Arina menoleh. Laki-laki itu lagi. Laki-laki yang kemarin memperkenalkan diri kepadanya lalu duduk di depannya sambil menggambar sketsa entah apa—Arina tidak peduli. Laki-laki yang akan segera mengganggu kesibukannya menyelesaikan membaca buku. Alex.
“Kau di sini lagi,” Alex berkata lagi, seakan tidak menyadari tatapan malas Arina.
Arina mengangguk singkat. Sungguh, ia sedang tidak ingin berurusan dengan siapapun. Alex lebih baik berkumpul bersama teman-temannya, alih-alih duduk di di depan Arina seperti ini.
Sejenak sunyi. Lalu Alex akhirnya bersuara, “Aku tahu sedang ada yang membebanimu. Dari matamu terlihat jelas.”
“Jangan sok tahu,” balas Arina datar. Bola matanya bergerak-bergerak mengikuti tulisan yang sedang ia baca.
“Kau bisa menceritakannya padaku. Mungkin aku bisa membantumu,” tawar Alex. “Tapi aku tidak memaksa.” Alex mengangkat bahu.
Arina memutar mata. Lelaki di depannya ini ternyata sangat senang mencampuri urusan orang lain. Dan Arina tidak suka itu.
***
            “Untukmu.”
            Alex menyodorkan sebotol minuman dingin ke depan Arina. Lagi-lagi ia duduk di hadapan Arina. Alex membuka botolnya lalu menenggak minumannnya dengan cepat.
            Melihat Arina yang masih bergeming, Alex bertanya, “Kau tidak suka minuman dingin saat hujan begini? Tidak apa-apa. Kau bisa meminumnya nanti.”
            “Memangnya boleh minum di perpustakaan?”
            “Ya asal kamu nggak menumpahkan air ke buku aja. Lagian, di sudut ini sepi, nggak ada yang lihat.”
            Arina menggeleng-gelengkan kepalanya. “Kau tidak perlu buang-buang waktu di sini. Apalagi repot-repot membelikanku ini,” Arina mengangkat botol minuman itu.
            “Aku tidak membuang waktu. Lagipula, aku berhak melakukan apapun yang kuinginkan, bukan?” Alex membalas ringan.
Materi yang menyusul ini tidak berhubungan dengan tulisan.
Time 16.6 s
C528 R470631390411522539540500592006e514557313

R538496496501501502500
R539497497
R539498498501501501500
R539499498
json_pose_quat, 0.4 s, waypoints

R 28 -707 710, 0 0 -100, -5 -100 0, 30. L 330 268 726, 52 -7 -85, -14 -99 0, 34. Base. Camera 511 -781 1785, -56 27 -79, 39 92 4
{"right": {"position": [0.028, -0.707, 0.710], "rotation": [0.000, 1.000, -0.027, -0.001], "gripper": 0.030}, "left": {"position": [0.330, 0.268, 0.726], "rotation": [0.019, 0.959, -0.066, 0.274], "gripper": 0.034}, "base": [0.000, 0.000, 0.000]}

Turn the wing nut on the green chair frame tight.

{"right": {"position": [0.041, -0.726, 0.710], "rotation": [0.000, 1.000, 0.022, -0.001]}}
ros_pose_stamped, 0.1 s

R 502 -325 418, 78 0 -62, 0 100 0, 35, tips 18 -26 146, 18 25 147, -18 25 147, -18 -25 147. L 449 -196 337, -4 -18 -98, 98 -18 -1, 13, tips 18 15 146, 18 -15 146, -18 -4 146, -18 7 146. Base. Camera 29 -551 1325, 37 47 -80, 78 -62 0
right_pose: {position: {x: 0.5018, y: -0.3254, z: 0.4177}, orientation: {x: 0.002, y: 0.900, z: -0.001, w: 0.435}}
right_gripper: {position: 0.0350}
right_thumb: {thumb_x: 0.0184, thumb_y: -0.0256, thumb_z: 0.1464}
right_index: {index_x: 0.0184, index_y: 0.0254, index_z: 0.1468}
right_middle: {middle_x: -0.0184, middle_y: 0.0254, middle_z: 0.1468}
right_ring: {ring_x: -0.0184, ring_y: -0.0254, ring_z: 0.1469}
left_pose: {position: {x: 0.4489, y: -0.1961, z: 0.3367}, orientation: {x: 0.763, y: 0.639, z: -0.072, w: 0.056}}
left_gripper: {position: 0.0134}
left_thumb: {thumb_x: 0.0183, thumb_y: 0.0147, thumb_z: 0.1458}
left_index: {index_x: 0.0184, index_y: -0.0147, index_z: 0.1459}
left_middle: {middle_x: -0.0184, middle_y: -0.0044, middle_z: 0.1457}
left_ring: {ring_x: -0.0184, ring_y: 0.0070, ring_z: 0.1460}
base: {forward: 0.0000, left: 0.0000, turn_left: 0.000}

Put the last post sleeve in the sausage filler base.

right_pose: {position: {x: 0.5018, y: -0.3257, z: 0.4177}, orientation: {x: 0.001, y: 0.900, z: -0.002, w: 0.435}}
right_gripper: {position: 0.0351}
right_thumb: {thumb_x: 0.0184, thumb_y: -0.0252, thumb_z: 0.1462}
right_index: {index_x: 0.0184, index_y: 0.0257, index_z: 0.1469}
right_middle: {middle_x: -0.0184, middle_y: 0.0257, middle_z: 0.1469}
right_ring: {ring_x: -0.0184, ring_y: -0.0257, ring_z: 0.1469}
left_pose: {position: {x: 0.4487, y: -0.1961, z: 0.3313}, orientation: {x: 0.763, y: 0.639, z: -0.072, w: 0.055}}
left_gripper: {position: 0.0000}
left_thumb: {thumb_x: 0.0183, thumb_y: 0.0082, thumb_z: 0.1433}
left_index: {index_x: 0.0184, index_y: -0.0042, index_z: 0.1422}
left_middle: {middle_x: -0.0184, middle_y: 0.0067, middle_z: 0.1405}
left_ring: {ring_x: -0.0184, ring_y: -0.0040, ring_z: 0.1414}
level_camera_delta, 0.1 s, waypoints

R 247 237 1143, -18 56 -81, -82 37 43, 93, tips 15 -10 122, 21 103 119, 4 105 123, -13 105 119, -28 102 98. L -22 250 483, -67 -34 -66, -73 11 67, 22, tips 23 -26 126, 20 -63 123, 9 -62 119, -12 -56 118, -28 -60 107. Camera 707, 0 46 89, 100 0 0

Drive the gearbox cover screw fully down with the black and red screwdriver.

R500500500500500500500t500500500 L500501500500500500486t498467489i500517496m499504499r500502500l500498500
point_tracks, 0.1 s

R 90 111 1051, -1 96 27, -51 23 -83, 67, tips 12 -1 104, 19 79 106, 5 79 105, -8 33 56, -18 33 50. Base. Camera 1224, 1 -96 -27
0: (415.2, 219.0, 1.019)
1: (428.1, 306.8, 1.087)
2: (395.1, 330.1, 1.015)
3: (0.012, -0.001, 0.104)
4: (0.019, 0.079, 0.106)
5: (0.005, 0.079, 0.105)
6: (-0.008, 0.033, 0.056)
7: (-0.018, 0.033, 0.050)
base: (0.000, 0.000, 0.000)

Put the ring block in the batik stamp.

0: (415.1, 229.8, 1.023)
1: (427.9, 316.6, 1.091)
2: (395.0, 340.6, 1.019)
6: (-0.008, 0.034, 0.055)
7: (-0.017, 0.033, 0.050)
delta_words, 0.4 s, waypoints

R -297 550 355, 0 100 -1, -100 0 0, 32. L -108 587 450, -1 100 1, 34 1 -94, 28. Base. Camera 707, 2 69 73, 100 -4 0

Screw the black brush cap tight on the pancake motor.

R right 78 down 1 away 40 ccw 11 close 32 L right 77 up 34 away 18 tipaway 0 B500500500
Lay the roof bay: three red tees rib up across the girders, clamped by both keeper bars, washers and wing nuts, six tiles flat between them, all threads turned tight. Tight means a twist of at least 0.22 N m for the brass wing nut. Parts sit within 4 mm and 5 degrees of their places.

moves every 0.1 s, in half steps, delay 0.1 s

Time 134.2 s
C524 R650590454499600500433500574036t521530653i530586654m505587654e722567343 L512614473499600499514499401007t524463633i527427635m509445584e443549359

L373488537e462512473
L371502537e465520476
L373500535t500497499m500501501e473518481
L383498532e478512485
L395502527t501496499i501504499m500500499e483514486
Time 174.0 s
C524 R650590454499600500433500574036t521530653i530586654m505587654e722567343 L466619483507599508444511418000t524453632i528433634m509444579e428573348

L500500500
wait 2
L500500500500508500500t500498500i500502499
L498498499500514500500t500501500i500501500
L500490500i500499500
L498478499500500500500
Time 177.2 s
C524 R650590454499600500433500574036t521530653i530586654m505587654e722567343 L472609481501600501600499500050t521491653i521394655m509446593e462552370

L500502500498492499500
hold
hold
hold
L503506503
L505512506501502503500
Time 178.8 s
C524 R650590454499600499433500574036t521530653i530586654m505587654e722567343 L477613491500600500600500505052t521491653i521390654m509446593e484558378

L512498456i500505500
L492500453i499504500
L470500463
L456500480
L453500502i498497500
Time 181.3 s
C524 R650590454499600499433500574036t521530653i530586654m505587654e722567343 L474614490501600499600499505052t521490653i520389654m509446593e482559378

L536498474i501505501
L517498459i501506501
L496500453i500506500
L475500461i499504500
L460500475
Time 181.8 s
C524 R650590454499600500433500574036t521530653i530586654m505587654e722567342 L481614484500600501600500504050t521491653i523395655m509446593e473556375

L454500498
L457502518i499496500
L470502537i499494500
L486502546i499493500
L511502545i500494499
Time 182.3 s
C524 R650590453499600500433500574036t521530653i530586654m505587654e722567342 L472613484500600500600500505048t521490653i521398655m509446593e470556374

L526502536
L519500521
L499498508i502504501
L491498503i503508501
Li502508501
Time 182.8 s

            Gadis itu bersikap defensif padanya, Alex tahu itu. Tapi sikap gadis itu tidak akan menyurutkan niatnya untuk lebih mengenal gadis itu.
            “Buku apa yang kau baca?” Alex bertanya setelah beberapa detik tidak ada percakapan.
Arina mengangkat bukunya, menunjukkan cover depan buku itu.
“Sherlock? Aku tidak tahu kau suka Sherlock.”
Untuk apa kau tahu? pikir Arina.
“Aku juga suka Sherlock Holmes. Menurutku, Conan Doyle sangat cerdas menceritakan tiap kasus dan segala cara penyelesainnya oleh tokoh rekaannya itu, Holmes. Kau sendiri, kenapa suka Sherlock?”
Arina tersenyum tipis. Ia menyukai pertanyaan ini. “Karena kebanyakan isinya menceritakan tentang misteri pembunuhan dan kematian.”
***
Alex menggoreskan pensilnya ke atas sketchbook-nya. Ia membuat sketsa gadis itu—Arina. Gadis yang masih tetap duduk di sudut perpustakaan saat hari hujan.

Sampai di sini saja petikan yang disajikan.